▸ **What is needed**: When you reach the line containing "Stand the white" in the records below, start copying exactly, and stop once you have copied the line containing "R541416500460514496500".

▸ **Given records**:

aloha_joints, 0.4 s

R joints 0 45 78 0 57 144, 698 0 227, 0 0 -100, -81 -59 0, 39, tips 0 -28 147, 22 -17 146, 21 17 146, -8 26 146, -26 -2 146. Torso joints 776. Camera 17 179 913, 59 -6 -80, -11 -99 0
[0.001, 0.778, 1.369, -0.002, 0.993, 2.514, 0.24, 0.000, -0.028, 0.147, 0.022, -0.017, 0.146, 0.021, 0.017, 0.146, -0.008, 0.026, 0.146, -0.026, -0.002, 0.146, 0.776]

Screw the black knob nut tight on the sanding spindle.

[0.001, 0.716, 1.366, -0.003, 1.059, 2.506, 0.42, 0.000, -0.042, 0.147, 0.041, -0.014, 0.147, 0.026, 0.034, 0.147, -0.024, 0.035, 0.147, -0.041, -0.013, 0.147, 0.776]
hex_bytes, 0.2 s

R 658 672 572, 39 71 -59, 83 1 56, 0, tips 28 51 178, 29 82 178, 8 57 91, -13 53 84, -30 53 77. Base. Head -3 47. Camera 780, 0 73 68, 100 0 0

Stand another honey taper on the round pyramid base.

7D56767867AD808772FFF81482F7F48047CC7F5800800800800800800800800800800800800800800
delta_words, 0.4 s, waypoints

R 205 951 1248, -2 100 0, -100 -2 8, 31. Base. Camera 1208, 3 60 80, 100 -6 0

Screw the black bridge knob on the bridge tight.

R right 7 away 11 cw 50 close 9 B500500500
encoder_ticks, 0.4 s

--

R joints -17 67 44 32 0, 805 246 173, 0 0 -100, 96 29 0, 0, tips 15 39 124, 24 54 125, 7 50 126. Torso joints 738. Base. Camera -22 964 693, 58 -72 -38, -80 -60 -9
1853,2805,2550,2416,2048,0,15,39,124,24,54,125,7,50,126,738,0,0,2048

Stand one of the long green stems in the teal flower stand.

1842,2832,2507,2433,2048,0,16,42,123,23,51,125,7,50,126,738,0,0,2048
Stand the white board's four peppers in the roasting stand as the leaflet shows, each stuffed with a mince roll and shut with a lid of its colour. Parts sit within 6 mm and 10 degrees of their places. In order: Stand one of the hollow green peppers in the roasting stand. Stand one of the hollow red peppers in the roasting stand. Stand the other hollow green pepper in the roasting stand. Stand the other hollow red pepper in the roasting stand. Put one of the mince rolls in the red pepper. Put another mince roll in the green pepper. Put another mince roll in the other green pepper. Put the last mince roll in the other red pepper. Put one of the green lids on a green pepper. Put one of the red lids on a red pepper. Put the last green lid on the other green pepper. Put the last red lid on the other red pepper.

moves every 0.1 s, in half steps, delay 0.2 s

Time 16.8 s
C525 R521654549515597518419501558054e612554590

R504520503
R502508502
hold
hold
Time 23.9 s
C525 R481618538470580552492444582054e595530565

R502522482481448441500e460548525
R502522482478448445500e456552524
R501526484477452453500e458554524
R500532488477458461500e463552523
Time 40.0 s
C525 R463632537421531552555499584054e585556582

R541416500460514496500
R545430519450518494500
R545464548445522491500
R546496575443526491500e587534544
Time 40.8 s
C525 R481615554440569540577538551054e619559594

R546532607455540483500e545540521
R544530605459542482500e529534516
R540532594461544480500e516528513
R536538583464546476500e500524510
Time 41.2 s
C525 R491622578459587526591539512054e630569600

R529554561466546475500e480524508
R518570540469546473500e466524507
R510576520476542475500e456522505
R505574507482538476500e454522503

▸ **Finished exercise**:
Stand the white board's four peppers in the roasting stand as the leaflet shows, each stuffed with a mince roll and shut with a lid of its colour. Parts sit within 6 mm and 10 degrees of their places. In order: Stand one of the hollow green peppers in the roasting stand. Stand one of the hollow red peppers in the roasting stand. Stand the other hollow green pepper in the roasting stand. Stand the other hollow red pepper in the roasting stand. Put one of the mince rolls in the red pepper. Put another mince roll in the green pepper. Put another mince roll in the other green pepper. Put the last mince roll in the other red pepper. Put one of the green lids on a green pepper. Put one of the red lids on a red pepper. Put the last green lid on the other green pepper. Put the last red lid on the other red pepper.

moves every 0.1 s, in half steps, delay 0.2 s

Time 16.8 s
C525 R521654549515597518419501558054e612554590

R504520503
R502508502
hold
hold
Time 23.9 s
C525 R481618538470580552492444582054e595530565

R502522482481448441500e460548525
R502522482478448445500e456552524
R501526484477452453500e458554524
R500532488477458461500e463552523
Time 40.0 s
C525 R463632537421531552555499584054e585556582

R541416500460514496500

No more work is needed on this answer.